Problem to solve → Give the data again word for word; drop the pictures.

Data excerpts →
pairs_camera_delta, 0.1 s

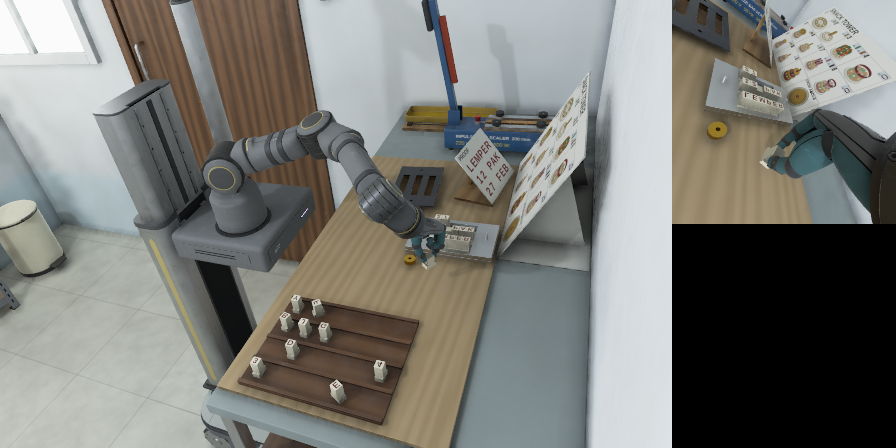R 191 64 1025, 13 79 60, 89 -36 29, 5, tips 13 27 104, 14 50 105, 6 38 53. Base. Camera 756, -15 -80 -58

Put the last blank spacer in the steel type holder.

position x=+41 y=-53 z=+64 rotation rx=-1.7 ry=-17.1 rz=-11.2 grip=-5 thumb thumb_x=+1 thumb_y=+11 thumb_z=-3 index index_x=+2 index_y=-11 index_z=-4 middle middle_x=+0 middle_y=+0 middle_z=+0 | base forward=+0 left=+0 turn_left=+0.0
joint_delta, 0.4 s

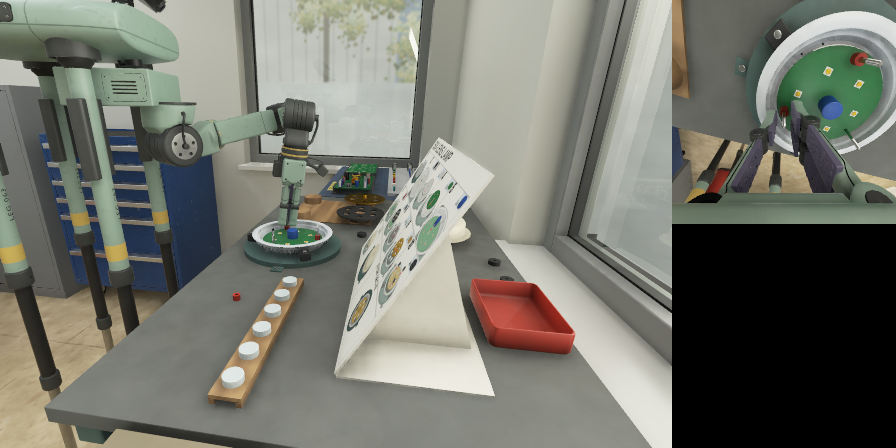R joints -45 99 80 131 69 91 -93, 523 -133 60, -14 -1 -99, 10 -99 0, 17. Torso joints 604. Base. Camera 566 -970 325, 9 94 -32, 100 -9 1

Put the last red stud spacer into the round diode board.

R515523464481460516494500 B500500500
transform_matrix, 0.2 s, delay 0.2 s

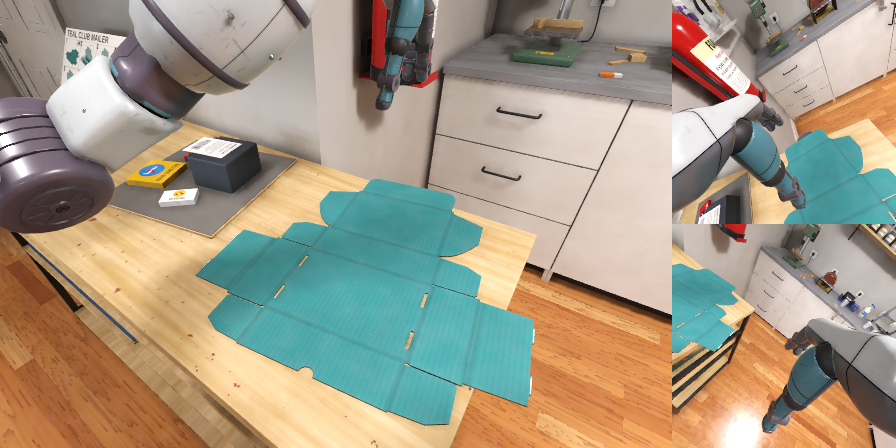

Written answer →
pairs_camera_delta, 0.1 s

R 191 64 1025, 13 79 60, 89 -36 29, 5, tips 13 27 104, 14 50 105, 6 38 53. Base. Camera 756, -15 -80 -58

Put the last blank spacer in the steel type holder.

position x=+41 y=-53 z=+64 rotation rx=-1.7 ry=-17.1 rz=-11.2 grip=-5 thumb thumb_x=+1 thumb_y=+11 thumb_z=-3 index index_x=+2 index_y=-11 index_z=-4 middle middle_x=+0 middle_y=+0 middle_z=+0 | base forward=+0 left=+0 turn_left=+0.0
joint_delta, 0.4 s

R joints -45 99 80 131 69 91 -93, 523 -133 60, -14 -1 -99, 10 -99 0, 17. Torso joints 604. Base. Camera 566 -970 325, 9 94 -32, 100 -9 1

Put the last red stud spacer into the round diode board.

R515523464481460516494500 B500500500
transform_matrix, 0.2 s, delay 0.2 s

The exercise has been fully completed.